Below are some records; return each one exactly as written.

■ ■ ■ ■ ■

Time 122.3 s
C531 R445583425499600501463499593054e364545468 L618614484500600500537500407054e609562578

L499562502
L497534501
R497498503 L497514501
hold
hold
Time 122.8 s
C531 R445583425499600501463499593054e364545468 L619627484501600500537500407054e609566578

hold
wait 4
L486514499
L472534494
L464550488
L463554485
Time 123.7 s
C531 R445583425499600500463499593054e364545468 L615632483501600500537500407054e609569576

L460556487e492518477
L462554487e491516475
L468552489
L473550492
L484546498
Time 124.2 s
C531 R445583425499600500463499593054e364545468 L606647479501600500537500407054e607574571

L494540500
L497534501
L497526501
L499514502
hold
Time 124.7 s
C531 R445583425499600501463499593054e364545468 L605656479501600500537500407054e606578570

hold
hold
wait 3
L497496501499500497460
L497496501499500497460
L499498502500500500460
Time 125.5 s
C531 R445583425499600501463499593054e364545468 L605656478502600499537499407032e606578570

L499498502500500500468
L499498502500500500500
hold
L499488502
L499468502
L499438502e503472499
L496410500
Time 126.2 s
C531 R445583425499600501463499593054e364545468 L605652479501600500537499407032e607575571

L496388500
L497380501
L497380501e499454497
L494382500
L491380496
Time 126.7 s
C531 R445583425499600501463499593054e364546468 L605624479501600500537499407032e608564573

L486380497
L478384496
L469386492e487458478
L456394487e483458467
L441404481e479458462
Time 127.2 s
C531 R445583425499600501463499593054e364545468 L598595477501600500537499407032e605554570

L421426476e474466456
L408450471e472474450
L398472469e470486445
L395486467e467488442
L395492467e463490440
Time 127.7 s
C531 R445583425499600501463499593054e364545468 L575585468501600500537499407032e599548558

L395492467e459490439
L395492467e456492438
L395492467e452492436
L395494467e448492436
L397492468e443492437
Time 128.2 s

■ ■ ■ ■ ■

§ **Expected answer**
Time 122.3 s
C531 R445583425499600501463499593054e364545468 L618614484500600500537500407054e609562578

L499562502
L497534501
R497498503 L497514501
hold
hold
Time 122.8 s
C531 R445583425499600501463499593054e364545468 L619627484501600500537500407054e609566578

hold
wait 4
L486514499
L472534494
L464550488
L463554485
Time 123.7 s
C531 R445583425499600500463499593054e364545468 L615632483501600500537500407054e609569576

L460556487e492518477
L462554487e491516475
L468552489
L473550492
L484546498
Time 124.2 s
C531 R445583425499600500463499593054e364545468 L606647479501600500537500407054e607574571

L494540500
L497534501
L497526501
L499514502
hold
Time 124.7 s
C531 R445583425499600501463499593054e364545468 L605656479501600500537500407054e606578570

hold
hold
wait 3
L497496501499500497460
L497496501499500497460
L499498502500500500460
Time 125.5 s
C531 R445583425499600501463499593054e364545468 L605656478502600499537499407032e606578570

L499498502500500500468
L499498502500500500500
hold
L499488502
L499468502
L499438502e503472499
L496410500
Time 126.2 s
C531 R445583425499600501463499593054e364545468 L605652479501600500537499407032e607575571

L496388500
L497380501
L497380501e499454497
L494382500
L491380496
Time 126.7 s
C531 R445583425499600501463499593054e364546468 L605624479501600500537499407032e608564573

L486380497
L478384496
L469386492e487458478
L456394487e483458467
L441404481e479458462
Time 127.2 s
C531 R445583425499600501463499593054e364545468 L598595477501600500537499407032e605554570

L421426476e474466456
L408450471e472474450
L398472469e470486445
L395486467e467488442
L395492467e463490440
Time 127.7 s
C531 R445583425499600501463499593054e364545468 L575585468501600500537499407032e599548558

L395492467e459490439
L395492467e456492438
L395492467e452492436
L395494467e448492436
L397492468e443492437
Time 128.2 s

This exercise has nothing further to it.